One more try. Capacitors store charge in the same way that resistors
store charge, and inductors store charge. Inductors are full of mobile
electrons, inductors are devices for storing charge!!!! Not. A
capacitor is not a bucket for electrons. Instead it greatly resembles a
length of wire. But it's wire which, when you run a current along it, the
charge inside the wire stays constant, but a voltage (and a charge
imbalance) appears at the two ends.
My favorite capacitor analogy is a heavy hollow iron sphere which is
completely full of water and is divided in half with a flexible rubber
plate through its middle. Hoses are connected to the two halves of the
sphere, where they act as connecting wires. The rubber plate is an
analogy for the dielectric. The two regions of water symbolize the
Imagine that the rubber plate is flat and undistorted at the start. If I
connect a pump to the two hoses and turn it on for a moment, the pump will
pull water from one half of the iron sphere and simultaneously force it
into the other. This will bend the rubber divider plate more and more.
The more the plate bends, the higher the back-pressure the plate exerts,
and finally the pressure-diff will grow strong enough that the pump will
stall. Next I seal off the hose connections and remove the pump. I now
have created a "charged" hydraulic capacitor.
Now think: in this analogy, water corresponds to electric charge. How
much water have I put into my iron sphere? None! The sphere started out
full, and for every bit of water that I took out of one side, I put an
equal amount into the other at the same time. Same as when running a
current through a conductor. When the pump pushed water into one side,
this extra water also forced some water out of the other side.
No water passed through the rubber, instead there was some rubber-current
in the divide. Even so, essentially I drove a water
current THROUGH my hydraulic capacitor, and this current pushed on the
rubber plate and bent it sideways. Where is the energy stored? Not
in the water, but in the potential energy of the stretched rubber plate.

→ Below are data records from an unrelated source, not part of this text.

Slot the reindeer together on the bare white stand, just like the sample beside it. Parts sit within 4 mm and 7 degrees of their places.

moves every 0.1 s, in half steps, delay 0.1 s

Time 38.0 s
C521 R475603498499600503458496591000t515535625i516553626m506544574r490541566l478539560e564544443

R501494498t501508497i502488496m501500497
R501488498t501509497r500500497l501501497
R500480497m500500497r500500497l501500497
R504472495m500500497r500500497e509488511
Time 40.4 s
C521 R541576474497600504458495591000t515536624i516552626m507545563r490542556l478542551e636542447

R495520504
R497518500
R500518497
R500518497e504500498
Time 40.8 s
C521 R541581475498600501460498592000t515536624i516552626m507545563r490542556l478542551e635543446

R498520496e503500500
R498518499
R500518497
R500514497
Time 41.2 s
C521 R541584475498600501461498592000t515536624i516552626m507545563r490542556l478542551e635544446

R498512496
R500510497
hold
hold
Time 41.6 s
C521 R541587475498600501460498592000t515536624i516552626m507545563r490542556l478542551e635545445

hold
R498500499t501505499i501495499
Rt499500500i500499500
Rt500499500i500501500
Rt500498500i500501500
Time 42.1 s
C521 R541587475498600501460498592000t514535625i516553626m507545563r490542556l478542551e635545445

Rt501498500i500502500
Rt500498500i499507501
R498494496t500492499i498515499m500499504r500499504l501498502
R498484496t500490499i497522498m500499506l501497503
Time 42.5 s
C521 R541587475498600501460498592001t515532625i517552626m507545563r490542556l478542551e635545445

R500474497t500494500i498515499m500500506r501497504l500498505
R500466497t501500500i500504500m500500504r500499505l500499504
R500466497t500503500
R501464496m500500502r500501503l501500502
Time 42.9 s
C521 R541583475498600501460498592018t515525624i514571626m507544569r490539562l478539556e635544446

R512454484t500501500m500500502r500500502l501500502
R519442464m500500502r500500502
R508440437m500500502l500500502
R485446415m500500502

The rubber plate is an analogy to the electrostatic field in the
dielectric of a real capacitor.
It would be misleading to say "this iron sphere is a device for
accumulating water", or "this sphere can be charged with water, and the
stored water can be retrieved during discharge." Both statements are
wrong. No water was injected into the sphere while it was being
"charged." (And when I wind up an old watch, am I "storing steel"
inside, putting more iron into its spring? Lol.
Imagine that I now connect a single length of pre-filled hose between
the two halves
of the capacitor. As soon as the last connection is complete, the forces
created by the bent rubber plate will drive a
sudden immense spurt of water through this already-full hose. Water from
one side will
be pushed into the other side, and the rubber plate will relax. I've
discharged my hydraulic capacitor. How much water has been removed from
None! A momentary current has flowed through the sphere device, and the
plate is back to the middle again, and the water has become a bit warm
through friction against the surfaces of the hose. The stored energy has
been "discharged," but no water has escaped. The hydraulic capacitor has
lost its energy, but still contains the same amount of water.
I never really understood capacitors until I started trying to construct
proper water-analogies for them. I then discovered that my electronics
and physics classes had sent me down a dead-end path with their garbage
about "capacitors store electric charge." Since my discovery, I've gained
significantly more expertise in circuit design, which leads me to a sad
thought. Maybe the more skilled of electrical engineers and scientists
gain their extreme expertise NOT through classroom learning. Instead they
gain expertise in spite of classroom learning. Maybe the experts are
experts only because they have fought free of the wrong parts of classroom
learning, while the rest of us are still living under the yoke of the many
electricity misconceptions we were taught in early grades.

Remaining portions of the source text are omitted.